LONDON (ICIS)--European phenol and acetone market players continue to cite differing expectations for the year ahead, on the back of global shifts in the production landscape and anticipated trade flows.
Demand for both products is, overall, expected to be broadly stable in Europe, but players continue to debate the future of production and supply for Europe.
The US acetone market is set to face tighter supply and pressure to increase import volumes in 2018 because of an impending production cutback in January.
The cutback is coming at Shell Chemical’s Phenol 3 unit in Deer Park, Texas, in mid-January. The unit has an acetone capacity of 144,000 tonnes/year.
Meanwhile, US domestic supply of phenol is expected to remain balanced with consumption levels for 2018, as other phenol producers could mitigate the material lost in the cutback.
Sources said several other phenol producers have room to increase operating rates, which should prevent the US market from moving to a tight position.
“Most of the phenol we are losing in 2018 was going to exports anyways,” a US market participant said.
The cutback in acetone production will, however, keep the market tight throughout most of 2018, sources said, as the US was supply was snug throughout 2017.
This will necessitate imported volumes from Asia to increase, but sources in the US market said that is likely to create pricing volatility, which could see import levels fluctuate.
Meanwhile, China’s phenol and acetone prices in the domestic market are expected to stay high in 2018 on the back of strong demand from some the downstream industries, offsetting a planned increase in supply.
In Europe, players have noted this potential draw of import volumes away from the market, but have also spoken of increased offers of material from other regions, in particular Saudi Arabia going into 2018.
Overall, the impact from these various shifts in global production and trade flows are not anticipated to result in significant changes in the European market.
During 2018 annual adder negotiations players on both the buy and sell side of the market spoke of a largely steady outlook for the year ahead.

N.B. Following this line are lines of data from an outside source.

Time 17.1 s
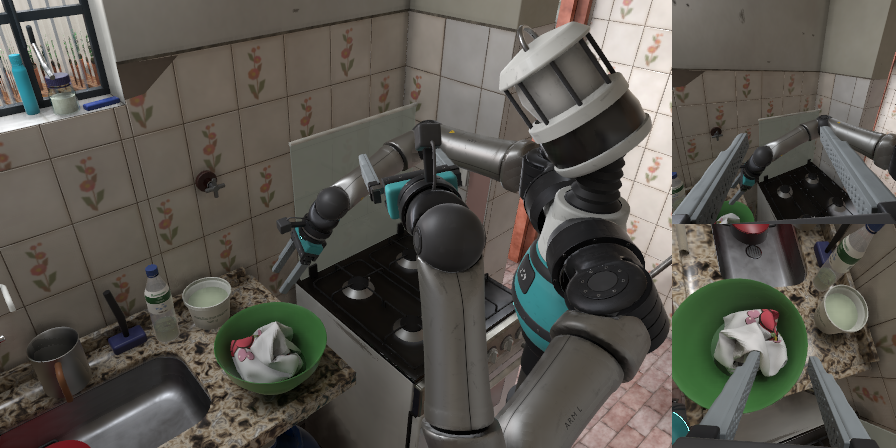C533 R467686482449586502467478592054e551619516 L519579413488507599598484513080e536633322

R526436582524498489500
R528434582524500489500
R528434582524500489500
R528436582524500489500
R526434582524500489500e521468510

Some players highlighted that both sides were keen to maintain security of supply and market share, respectively, and many players were seeking to maintain much of the status quo of the previous year.
That said, at the end of 2017, there was an increased interest in European phenol export volumes, and free on board (FOB) Rotterdam prices shot up to €1,080-1,100/tonne, with Europe seen as the most balanced market globally.
Sources have commented that while this could persist in the early weeks and months of 2018, this is thought to be a more short-term reaction to market changes, and not something that will become a more permanent feature of the market beyond the first quarter at most.
In the acetone market, however, players continue to weigh the impact of the various changes in the global production landscape in 2018.
Nearly 90% of acetone is produced from cumene, from which phenol is also produced, which itself is made by the reaction of propylene and benzene in a phosphoric acid-based or zeolite catalyst. About 0.62 tonnes of acetone is produced with each tonne of phenol made.
Some players argue that the increased demand for acetone could draw import volumes away from the European acetone market, tightening regional conditions.
Meanwhile, other players have commented that this shift in phenol production could encourage European producers to ramp up operating rates. If this happens, it could see the acetone market lengthen in Europe.
One buyer of acetone recently described the market as ‘pretty cautious… some say with new capacity [the] market should stay well supplied maybe get even long, another supplier said he would be cautious with that because [we] need to wait to see how much of imports need to go to US.’
Overall, the market remains broadly in a wait and see mode. Market participants continue to have expectations on what 2018 holds for the markets, but as yet a clear consensus on how Europe will fair amongst these global shifts is unclear.
Acetone is used in two main applications: the manufacture of methyl methacrylate (MMA) and BPA. Acetone also goes into solvent applications largely used in pharmaceuticals manufacturing and is used to make a number of chemical intermediates, such as methyl isobutyl ketone (MIBK), isophorone and diacetone alcohol/hexylene glycol.